晓晓是觉着,或许在小白心里最不能释怀的,还是被慕容兰舟囚禁宫里的这几年,对于一个君王来说,这是毕生难忘的屈辱,所以,她苦口婆心搜肠刮肚的想了这些话来。
本来还以为小白会不耐烦听,不想他倒异常认真的听了,且听完了之后,笑道:“早听见人说女生外向,但凡女孩子嫁了人,就想着自己丈夫了,以前朕还不信,今儿瞧姐姐这般,倒不得不信了,姐姐说这些,不就是为了丞相吗,姐姐忧心什么,朕分得清轻重,若认真说,丞相该算朕的恩人,没有他说不准朕早没命了,不管他当初是什么目的,到底救了朕的命,朕又怎会恩将仇报,更何况,你那日说的对,丞相是朕的夫子呢,不说旁的只瞧朕的字,师徒之份想不认都不成,劝姐姐留在京城也是为着尽弟子之份。”
小白说这话的时候,含着浅笑,晓晓仔细瞧了他的眼,他的眸光坦荡真诚,晓晓终于松了口气:“你想明白就好,我是怕你钻牛角尖,记恨夫子,他虽有错,好在及时更正过来,借着姐姐之手教出了一个明君,也算将功折罪了。”
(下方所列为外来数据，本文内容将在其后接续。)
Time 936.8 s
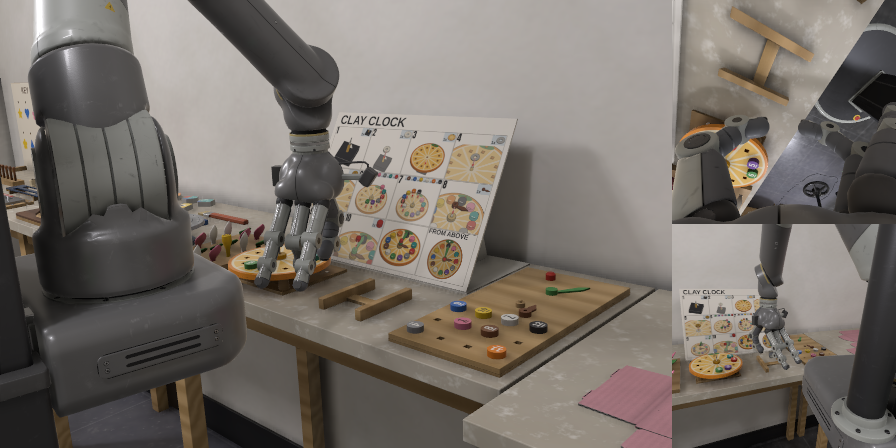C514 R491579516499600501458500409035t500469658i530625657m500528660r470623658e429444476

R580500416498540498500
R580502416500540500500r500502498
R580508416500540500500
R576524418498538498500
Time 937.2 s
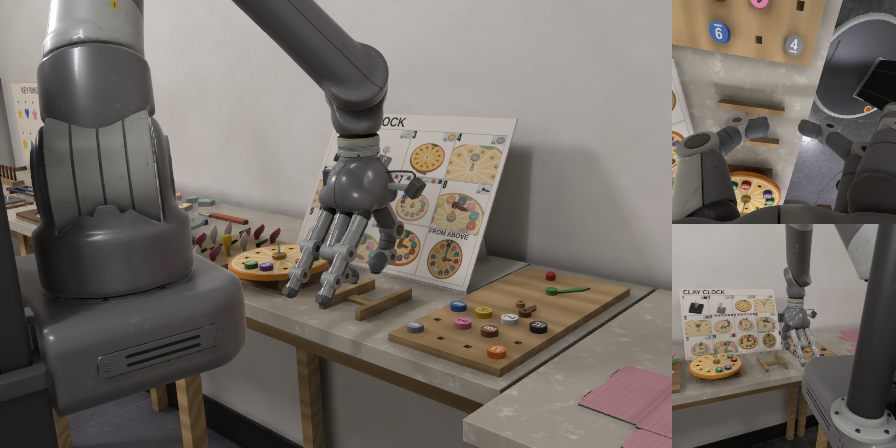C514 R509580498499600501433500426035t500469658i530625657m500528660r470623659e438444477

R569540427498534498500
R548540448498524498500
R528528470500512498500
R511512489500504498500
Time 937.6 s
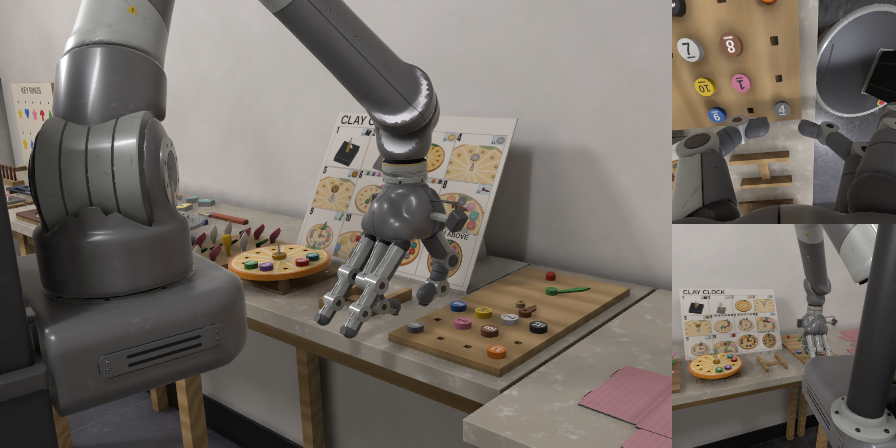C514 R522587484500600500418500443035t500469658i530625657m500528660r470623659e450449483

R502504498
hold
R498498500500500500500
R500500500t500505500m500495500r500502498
小白目光闪了闪道:“明君?姐姐如何知道朕就是明君了?”
晓晓笑道:“听夫子说的,他说这一个月你临朝听政,处理政事,颇有圣祖之风呢。”
圣祖?小白道:“倒要该多谢夫子教导了,只朕发现,当一个明君太累,倒不如当个昏君的好。”
晓晓笑了:“胡说八道,哪有皇上想当昏君的,如何对得起天下百姓。”
小白脸上挂着笑,心里却越发苦,他对得起天下百姓做什么,如果让他选,他宁可只对的起她一个,只要她永远留在自己身边儿,天下百姓与自己何干。
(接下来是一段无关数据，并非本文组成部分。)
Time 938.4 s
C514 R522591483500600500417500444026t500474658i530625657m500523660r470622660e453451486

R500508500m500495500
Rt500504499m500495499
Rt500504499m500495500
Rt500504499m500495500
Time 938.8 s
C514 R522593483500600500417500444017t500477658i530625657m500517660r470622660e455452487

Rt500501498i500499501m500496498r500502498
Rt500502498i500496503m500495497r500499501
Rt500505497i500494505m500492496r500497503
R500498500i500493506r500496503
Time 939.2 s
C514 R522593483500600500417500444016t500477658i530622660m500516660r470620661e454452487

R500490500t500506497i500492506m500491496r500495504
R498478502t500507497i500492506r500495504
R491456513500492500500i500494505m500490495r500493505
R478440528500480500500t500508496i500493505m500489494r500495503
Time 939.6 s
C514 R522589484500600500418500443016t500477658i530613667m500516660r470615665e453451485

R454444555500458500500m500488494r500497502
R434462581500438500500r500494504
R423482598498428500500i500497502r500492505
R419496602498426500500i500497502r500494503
可她却要走,她要弃自己而去,这辈子都不再回来,自己这般苦劝她都不成,苦劝不行就只有强留了。
想到此,问道:“姐姐跟丞相何时启程,去哪里?”
晓晓此时彻底放松了下来,现在的小白就像当初一样,让她毫无压力:“夫子说,过了年开了河就走,一路沿河南下,先去扬州……”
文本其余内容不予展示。